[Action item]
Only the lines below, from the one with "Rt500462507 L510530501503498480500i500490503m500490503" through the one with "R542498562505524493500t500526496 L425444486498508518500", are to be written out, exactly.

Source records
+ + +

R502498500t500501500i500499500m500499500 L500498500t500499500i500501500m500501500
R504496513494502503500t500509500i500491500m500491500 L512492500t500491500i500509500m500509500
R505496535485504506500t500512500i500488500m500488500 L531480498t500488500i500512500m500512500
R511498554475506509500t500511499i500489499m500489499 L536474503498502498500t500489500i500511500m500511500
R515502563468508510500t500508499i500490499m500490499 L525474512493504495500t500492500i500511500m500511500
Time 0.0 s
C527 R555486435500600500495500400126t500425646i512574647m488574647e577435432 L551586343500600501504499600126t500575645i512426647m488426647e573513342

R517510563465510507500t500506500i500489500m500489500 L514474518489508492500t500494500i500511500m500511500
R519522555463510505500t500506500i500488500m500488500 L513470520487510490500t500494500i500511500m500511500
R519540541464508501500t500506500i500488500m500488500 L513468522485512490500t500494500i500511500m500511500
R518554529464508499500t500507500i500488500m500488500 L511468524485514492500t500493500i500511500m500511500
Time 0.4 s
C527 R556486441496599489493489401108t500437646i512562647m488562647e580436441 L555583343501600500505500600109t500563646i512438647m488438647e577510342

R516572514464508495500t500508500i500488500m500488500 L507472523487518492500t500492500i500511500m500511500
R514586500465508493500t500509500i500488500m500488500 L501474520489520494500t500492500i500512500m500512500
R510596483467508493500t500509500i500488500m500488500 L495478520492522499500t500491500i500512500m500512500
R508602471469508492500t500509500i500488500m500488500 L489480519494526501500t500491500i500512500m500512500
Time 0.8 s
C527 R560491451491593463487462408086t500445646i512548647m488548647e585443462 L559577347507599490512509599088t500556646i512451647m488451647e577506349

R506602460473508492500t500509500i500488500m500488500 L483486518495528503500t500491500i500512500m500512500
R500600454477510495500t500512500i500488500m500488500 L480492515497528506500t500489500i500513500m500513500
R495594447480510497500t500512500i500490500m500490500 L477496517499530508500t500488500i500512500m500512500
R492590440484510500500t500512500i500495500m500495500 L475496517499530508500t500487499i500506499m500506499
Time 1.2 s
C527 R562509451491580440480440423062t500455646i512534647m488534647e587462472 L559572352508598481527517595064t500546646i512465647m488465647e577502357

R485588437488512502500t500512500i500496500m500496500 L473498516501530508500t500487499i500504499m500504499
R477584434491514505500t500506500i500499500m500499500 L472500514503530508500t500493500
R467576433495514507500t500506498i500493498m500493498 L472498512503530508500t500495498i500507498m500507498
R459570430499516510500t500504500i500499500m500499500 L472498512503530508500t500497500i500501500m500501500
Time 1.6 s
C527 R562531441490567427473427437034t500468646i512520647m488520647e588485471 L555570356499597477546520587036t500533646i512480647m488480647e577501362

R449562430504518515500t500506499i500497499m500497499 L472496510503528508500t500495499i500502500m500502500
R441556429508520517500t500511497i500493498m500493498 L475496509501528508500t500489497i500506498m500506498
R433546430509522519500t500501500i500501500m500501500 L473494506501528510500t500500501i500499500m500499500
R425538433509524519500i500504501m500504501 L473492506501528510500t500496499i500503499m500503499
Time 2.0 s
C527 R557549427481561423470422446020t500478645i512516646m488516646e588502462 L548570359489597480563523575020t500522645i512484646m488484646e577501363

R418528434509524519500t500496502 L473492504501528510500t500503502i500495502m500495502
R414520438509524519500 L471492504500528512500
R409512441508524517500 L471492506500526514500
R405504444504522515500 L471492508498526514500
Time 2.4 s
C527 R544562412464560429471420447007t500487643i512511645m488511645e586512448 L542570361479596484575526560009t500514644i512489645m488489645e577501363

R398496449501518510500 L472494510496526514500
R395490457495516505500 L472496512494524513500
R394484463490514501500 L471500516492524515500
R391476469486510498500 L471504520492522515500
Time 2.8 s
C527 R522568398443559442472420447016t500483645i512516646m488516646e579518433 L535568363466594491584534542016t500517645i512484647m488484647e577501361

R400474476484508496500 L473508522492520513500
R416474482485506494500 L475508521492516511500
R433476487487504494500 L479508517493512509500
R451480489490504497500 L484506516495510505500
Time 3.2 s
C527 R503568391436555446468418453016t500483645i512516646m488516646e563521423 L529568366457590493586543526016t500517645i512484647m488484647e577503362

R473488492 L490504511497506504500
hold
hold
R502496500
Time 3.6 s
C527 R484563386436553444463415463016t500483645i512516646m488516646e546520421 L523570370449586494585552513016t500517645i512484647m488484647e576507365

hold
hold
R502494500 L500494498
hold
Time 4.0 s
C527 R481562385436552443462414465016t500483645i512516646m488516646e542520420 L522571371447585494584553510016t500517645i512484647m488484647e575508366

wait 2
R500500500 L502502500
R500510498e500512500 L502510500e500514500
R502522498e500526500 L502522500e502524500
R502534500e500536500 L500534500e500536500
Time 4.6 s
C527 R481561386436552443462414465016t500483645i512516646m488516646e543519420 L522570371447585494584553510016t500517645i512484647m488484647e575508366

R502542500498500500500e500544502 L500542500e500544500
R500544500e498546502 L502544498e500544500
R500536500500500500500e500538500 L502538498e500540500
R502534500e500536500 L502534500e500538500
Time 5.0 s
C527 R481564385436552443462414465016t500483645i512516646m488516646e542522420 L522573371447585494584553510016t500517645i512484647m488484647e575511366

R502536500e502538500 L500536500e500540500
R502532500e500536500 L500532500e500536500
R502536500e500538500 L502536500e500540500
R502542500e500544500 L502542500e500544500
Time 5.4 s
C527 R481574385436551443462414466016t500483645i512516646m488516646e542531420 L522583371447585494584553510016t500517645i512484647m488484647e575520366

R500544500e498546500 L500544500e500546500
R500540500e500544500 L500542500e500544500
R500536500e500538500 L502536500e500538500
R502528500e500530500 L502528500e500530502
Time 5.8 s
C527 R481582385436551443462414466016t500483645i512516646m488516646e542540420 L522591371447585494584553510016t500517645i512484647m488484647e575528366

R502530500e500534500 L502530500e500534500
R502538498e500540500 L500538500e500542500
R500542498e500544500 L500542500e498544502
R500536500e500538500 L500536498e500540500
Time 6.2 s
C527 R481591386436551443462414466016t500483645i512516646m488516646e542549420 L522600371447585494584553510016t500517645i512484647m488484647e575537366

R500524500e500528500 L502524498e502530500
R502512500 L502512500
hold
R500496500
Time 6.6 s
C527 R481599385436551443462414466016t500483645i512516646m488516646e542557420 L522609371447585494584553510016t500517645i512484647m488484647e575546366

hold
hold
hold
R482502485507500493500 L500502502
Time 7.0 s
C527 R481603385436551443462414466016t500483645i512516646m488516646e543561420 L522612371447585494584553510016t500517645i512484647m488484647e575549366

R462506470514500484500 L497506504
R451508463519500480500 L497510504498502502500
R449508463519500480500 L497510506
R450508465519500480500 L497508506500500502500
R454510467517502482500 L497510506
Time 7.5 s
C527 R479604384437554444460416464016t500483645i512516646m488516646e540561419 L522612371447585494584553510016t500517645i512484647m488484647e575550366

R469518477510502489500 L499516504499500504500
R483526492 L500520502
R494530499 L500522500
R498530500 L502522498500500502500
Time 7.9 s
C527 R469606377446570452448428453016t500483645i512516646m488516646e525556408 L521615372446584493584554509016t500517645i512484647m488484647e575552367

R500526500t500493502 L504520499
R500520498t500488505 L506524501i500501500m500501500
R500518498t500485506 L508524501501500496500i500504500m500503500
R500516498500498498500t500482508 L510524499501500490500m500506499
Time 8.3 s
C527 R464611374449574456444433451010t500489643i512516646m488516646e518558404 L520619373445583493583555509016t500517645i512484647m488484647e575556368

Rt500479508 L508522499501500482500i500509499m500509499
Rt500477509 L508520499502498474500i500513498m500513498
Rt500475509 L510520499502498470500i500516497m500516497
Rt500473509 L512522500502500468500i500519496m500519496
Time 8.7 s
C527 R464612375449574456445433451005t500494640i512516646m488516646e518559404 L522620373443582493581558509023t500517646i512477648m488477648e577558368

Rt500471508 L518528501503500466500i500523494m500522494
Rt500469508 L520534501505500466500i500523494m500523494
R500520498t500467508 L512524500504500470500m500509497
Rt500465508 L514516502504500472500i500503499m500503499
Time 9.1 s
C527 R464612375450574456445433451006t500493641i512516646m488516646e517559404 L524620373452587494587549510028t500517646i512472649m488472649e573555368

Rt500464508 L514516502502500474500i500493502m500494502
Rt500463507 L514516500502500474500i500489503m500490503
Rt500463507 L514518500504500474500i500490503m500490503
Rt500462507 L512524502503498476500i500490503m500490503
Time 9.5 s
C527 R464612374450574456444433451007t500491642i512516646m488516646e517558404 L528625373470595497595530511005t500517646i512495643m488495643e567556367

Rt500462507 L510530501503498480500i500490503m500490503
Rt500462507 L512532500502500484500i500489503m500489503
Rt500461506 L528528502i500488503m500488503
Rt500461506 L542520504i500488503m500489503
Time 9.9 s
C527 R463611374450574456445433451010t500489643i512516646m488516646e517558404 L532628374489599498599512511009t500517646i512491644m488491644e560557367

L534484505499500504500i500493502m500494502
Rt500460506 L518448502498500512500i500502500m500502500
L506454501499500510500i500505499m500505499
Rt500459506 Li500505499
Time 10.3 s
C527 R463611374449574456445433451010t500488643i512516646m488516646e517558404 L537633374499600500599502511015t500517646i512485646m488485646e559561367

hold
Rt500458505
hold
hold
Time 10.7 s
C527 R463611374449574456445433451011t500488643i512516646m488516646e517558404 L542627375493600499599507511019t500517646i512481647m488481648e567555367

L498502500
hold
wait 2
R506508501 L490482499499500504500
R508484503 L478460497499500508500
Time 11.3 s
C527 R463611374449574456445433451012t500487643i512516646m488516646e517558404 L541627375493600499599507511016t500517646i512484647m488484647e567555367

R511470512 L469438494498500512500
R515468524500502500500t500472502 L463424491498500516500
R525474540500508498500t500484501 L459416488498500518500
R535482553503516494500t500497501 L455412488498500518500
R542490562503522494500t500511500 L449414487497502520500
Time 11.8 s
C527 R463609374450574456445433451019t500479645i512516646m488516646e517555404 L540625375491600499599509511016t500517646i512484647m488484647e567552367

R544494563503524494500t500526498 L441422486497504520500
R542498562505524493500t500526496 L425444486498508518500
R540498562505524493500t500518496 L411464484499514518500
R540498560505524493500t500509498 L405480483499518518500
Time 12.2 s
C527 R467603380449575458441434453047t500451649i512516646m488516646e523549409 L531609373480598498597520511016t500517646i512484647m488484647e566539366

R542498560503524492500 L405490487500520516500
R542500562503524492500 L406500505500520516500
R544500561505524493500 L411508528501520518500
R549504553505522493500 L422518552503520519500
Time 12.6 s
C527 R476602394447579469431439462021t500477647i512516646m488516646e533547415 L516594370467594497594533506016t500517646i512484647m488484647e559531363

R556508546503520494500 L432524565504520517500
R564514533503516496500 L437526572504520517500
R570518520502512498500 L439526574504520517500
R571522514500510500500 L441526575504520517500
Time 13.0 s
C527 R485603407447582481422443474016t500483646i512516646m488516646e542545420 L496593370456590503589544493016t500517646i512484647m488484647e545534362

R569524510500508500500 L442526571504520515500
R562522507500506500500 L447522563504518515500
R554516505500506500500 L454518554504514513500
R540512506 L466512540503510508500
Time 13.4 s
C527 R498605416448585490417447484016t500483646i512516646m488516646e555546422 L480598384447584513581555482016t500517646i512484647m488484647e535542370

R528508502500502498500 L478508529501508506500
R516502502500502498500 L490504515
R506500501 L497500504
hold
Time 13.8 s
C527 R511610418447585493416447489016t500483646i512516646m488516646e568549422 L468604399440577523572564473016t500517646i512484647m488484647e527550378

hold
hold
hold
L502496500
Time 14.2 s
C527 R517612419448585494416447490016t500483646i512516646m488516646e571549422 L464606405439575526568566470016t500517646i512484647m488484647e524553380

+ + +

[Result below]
Rt500462507 L510530501503498480500i500490503m500490503
Rt500462507 L512532500502500484500i500489503m500489503
Rt500461506 L528528502i500488503m500488503
Rt500461506 L542520504i500488503m500489503
Time 9.9 s
C527 R463611374450574456445433451010t500489643i512516646m488516646e517558404 L532628374489599498599512511009t500517646i512491644m488491644e560557367

L534484505499500504500i500493502m500494502
Rt500460506 L518448502498500512500i500502500m500502500
L506454501499500510500i500505499m500505499
Rt500459506 Li500505499
Time 10.3 s
C527 R463611374449574456445433451010t500488643i512516646m488516646e517558404 L537633374499600500599502511015t500517646i512485646m488485646e559561367

hold
Rt500458505
hold
hold
Time 10.7 s
C527 R463611374449574456445433451011t500488643i512516646m488516646e517558404 L542627375493600499599507511019t500517646i512481647m488481648e567555367

L498502500
hold
wait 2
R506508501 L490482499499500504500
R508484503 L478460497499500508500
Time 11.3 s
C527 R463611374449574456445433451012t500487643i512516646m488516646e517558404 L541627375493600499599507511016t500517646i512484647m488484647e567555367

R511470512 L469438494498500512500
R515468524500502500500t500472502 L463424491498500516500
R525474540500508498500t500484501 L459416488498500518500
R535482553503516494500t500497501 L455412488498500518500
R542490562503522494500t500511500 L449414487497502520500
Time 11.8 s
C527 R463609374450574456445433451019t500479645i512516646m488516646e517555404 L540625375491600499599509511016t500517646i512484647m488484647e567552367

R544494563503524494500t500526498 L441422486497504520500
R542498562505524493500t500526496 L425444486498508518500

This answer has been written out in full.